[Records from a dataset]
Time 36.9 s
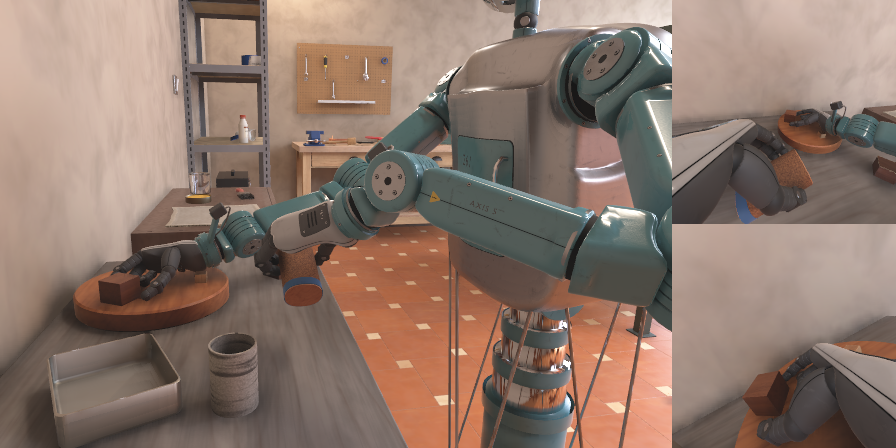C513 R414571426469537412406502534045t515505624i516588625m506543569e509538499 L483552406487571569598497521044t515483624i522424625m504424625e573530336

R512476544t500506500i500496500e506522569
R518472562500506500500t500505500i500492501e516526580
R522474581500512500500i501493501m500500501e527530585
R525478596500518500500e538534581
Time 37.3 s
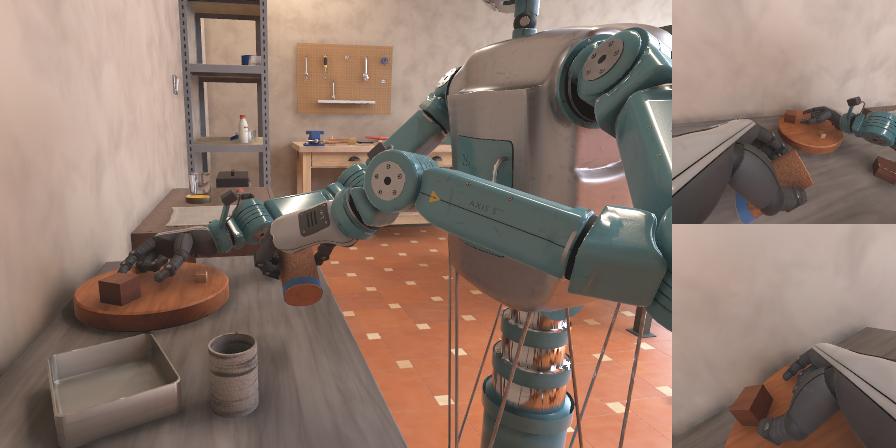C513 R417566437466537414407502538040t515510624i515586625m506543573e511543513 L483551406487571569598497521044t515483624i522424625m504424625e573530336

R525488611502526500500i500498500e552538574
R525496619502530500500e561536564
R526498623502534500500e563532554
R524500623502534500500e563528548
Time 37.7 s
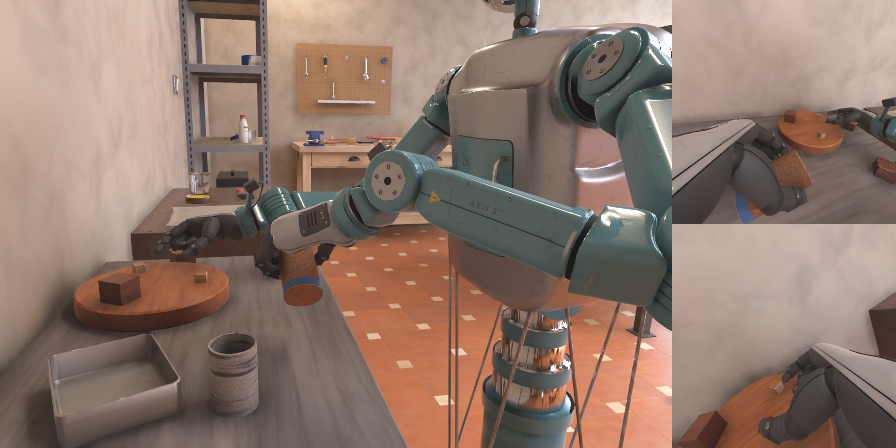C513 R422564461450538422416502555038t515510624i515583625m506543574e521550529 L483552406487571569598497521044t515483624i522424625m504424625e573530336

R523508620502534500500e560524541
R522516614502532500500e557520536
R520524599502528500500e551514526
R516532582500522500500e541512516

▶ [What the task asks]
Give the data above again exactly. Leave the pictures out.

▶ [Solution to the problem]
Time 36.9 s
C513 R414571426469537412406502534045t515505624i516588625m506543569e509538499 L483552406487571569598497521044t515483624i522424625m504424625e573530336

R512476544t500506500i500496500e506522569
R518472562500506500500t500505500i500492501e516526580
R522474581500512500500i501493501m500500501e527530585
R525478596500518500500e538534581
Time 37.3 s
C513 R417566437466537414407502538040t515510624i515586625m506543573e511543513 L483551406487571569598497521044t515483624i522424625m504424625e573530336

R525488611502526500500i500498500e552538574
R525496619502530500500e561536564
R526498623502534500500e563532554
R524500623502534500500e563528548
Time 37.7 s
C513 R422564461450538422416502555038t515510624i515583625m506543574e521550529 L483552406487571569598497521044t515483624i522424625m504424625e573530336

R523508620502534500500e560524541
R522516614502532500500e557520536
R520524599502528500500e551514526
R516532582500522500500e541512516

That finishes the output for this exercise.